I didn't finish the sentence. One of them lunged forward, grabbing my arm. I struggled, but a sharp pain in my neck made me freeze.
"Got her," the man said, pulling a syringe from his pocket.
I tried to fight, to scream, but my limbs felt suddenly heavy. Whatever they'd injected me with was working fast.
"Don't worry," a woman's voice said from behind them. "She'll be fine."
Through blurring vision, I saw a familiar figure step forward—Siena.
"What did you...?" I slurred, my tongue feeling thick in my mouth.
"Just something to help you relax," she said sweetly. "You've been under so much stress lately."

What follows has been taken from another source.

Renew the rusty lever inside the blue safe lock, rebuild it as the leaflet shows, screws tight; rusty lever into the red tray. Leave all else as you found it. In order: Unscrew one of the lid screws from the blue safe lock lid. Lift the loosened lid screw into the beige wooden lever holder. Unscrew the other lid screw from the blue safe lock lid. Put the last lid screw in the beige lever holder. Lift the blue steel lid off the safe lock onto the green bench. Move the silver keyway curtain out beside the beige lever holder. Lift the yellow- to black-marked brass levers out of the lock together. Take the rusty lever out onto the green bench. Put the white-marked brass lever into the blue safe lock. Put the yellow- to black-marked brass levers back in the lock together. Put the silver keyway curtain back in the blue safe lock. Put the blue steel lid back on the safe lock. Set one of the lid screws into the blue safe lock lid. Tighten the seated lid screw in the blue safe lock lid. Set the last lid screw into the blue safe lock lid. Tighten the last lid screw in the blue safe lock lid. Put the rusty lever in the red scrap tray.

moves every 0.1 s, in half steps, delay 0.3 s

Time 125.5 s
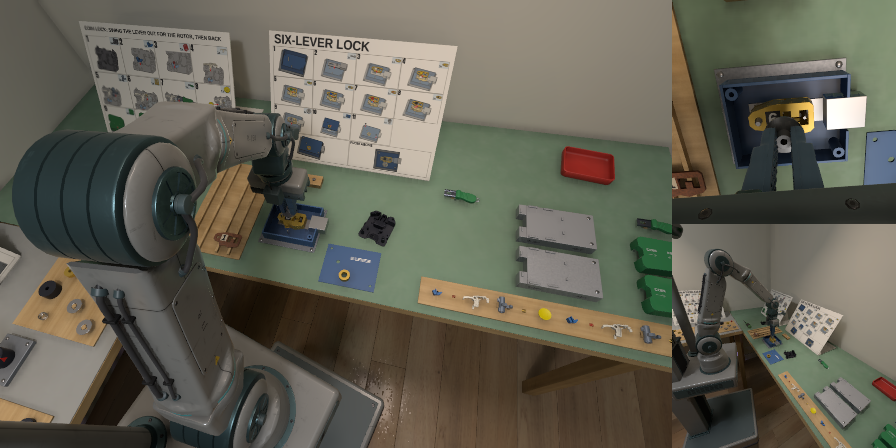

The warehouse spun around me as whatever they'd injected began to take full effect. My thoughts fractured, paranoia blooming in my mind like toxic flowers.
"Why...?" I managed to ask.
"Because you're in my way," Siena replied simply. "And now everyone will think you're having some kind of breakdown."
As darkness closed in around me, I heard her voice one last time: "Make sure she's found tomorrow. We wouldn't want anything permanent to happen to poor Emily."
---
The security footage would later show Siena's car parked outside the warehouse that night. When questioned by police, she'd have the perfect explanation ready.
"I was worried about Emily," she'd say, her eyes wide with practiced concern. "She'd been acting so strangely since that article came out. I followed her there to make sure she was okay."
And everyone would believe her—because that's what Siena did best.
Make herself the hero of someone else's tragedy.